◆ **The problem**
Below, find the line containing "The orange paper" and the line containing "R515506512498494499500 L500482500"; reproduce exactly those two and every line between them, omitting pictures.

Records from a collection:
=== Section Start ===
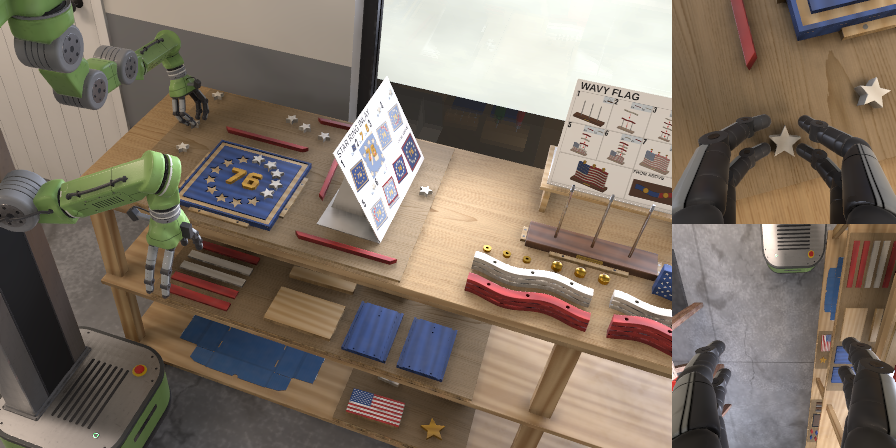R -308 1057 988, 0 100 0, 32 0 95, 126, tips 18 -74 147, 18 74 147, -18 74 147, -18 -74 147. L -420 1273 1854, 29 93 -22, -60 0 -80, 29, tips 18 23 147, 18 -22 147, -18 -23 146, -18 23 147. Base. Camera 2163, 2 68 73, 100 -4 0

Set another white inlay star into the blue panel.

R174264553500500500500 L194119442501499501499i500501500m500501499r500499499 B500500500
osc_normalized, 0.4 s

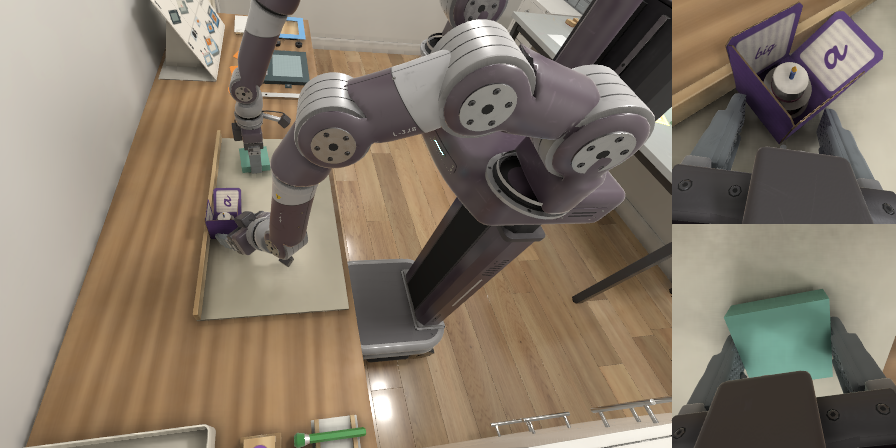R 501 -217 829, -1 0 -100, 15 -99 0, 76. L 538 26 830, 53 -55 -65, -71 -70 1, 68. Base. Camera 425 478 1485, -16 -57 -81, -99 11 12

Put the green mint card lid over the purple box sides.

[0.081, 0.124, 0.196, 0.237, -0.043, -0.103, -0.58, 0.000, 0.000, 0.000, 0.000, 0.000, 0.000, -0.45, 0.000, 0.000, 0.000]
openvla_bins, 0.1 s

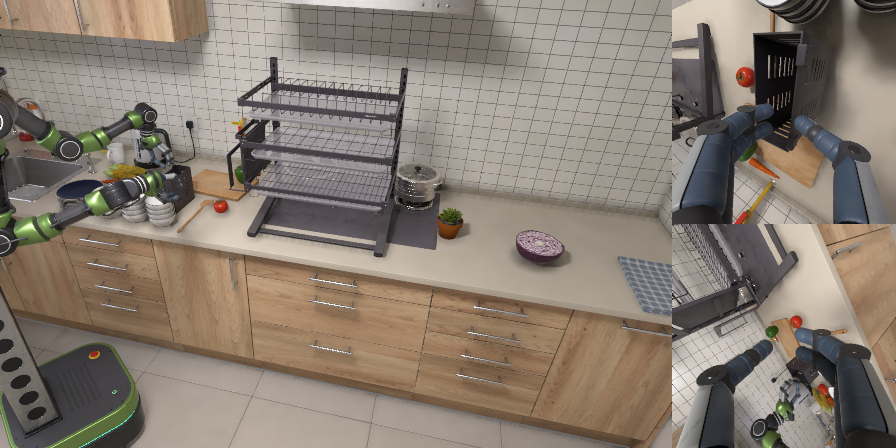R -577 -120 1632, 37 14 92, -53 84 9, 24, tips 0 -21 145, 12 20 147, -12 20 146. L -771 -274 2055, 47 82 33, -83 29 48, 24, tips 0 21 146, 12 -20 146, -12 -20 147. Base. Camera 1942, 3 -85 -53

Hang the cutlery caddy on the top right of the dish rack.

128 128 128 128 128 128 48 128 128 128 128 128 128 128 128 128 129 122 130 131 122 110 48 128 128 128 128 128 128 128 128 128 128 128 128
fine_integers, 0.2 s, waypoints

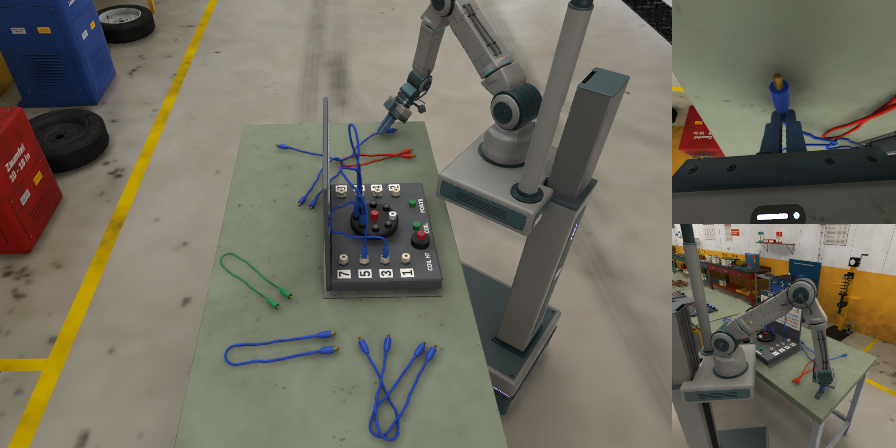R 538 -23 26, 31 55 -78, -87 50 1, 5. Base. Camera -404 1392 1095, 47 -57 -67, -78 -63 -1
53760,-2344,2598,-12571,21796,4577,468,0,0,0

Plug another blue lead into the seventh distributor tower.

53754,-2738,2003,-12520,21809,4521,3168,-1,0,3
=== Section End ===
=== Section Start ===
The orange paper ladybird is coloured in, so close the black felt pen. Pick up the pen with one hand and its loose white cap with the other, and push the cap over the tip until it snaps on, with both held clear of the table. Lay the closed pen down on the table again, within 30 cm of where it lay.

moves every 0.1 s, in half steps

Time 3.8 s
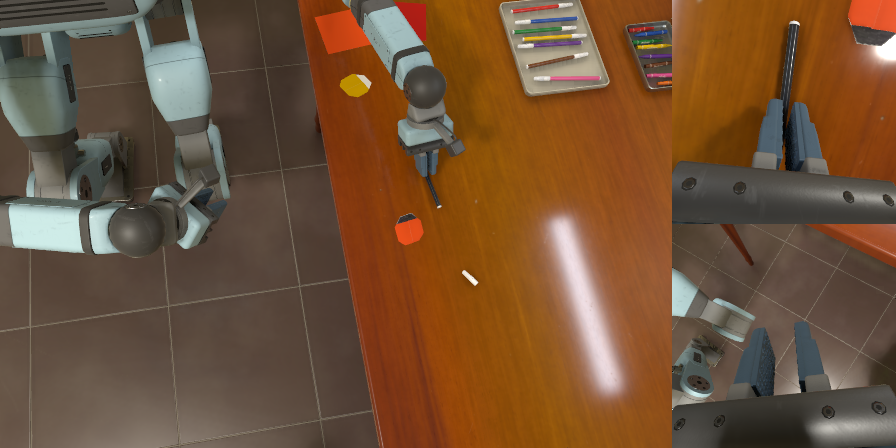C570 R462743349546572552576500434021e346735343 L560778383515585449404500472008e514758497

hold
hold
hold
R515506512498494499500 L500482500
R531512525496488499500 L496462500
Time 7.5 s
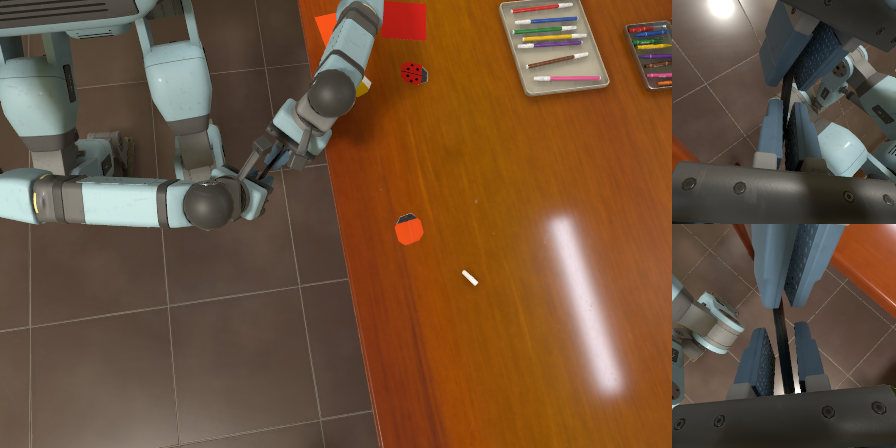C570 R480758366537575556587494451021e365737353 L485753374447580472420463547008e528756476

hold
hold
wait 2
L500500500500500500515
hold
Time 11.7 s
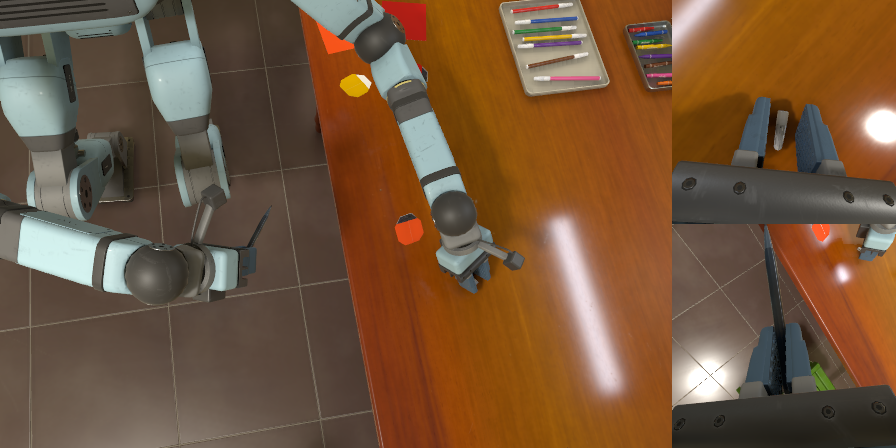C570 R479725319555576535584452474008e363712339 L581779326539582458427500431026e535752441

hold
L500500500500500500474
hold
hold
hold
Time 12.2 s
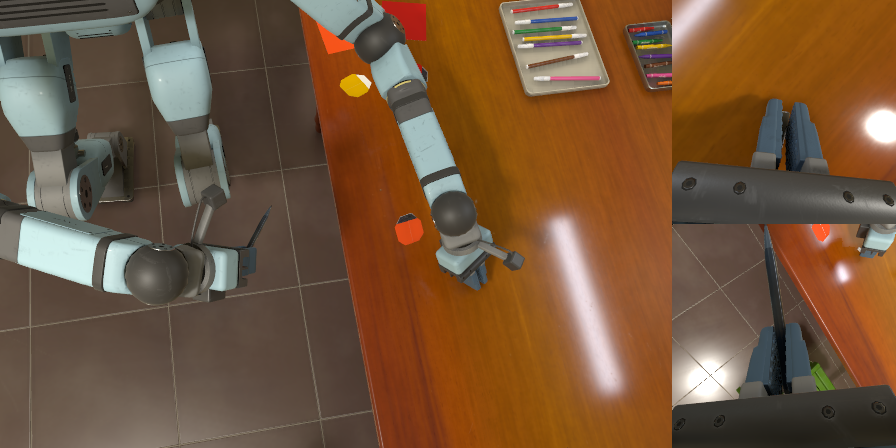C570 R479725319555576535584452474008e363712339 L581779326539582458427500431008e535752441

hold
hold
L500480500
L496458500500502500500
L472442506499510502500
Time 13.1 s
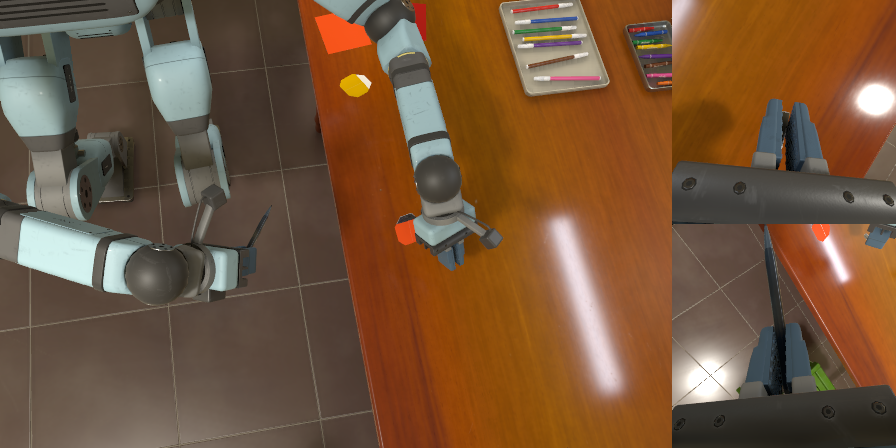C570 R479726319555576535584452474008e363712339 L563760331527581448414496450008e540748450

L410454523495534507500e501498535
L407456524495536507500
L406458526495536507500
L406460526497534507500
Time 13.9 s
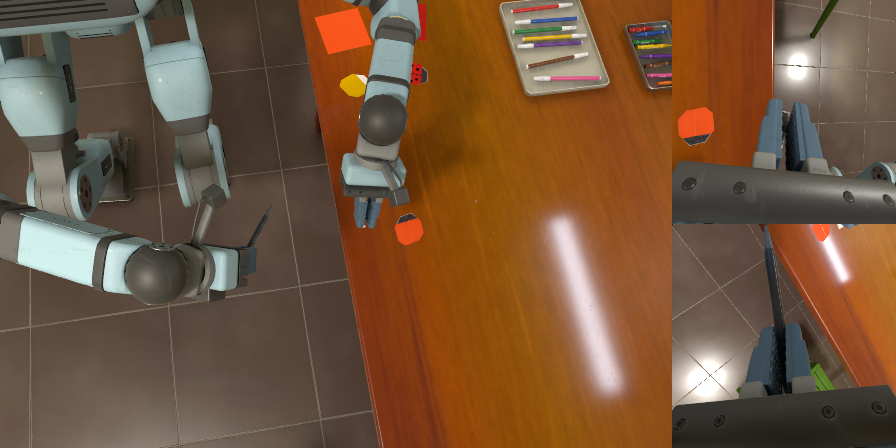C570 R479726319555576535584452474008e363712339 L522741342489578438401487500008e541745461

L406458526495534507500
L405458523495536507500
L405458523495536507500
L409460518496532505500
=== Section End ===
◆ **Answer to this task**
The orange paper ladybird is coloured in, so close the black felt pen. Pick up the pen with one hand and its loose white cap with the other, and push the cap over the tip until it snaps on, with both held clear of the table. Lay the closed pen down on the table again, within 30 cm of where it lay.

moves every 0.1 s, in half steps

Time 3.8 s
C570 R462743349546572552576500434021e346735343 L560778383515585449404500472008e514758497

hold
hold
hold
R515506512498494499500 L500482500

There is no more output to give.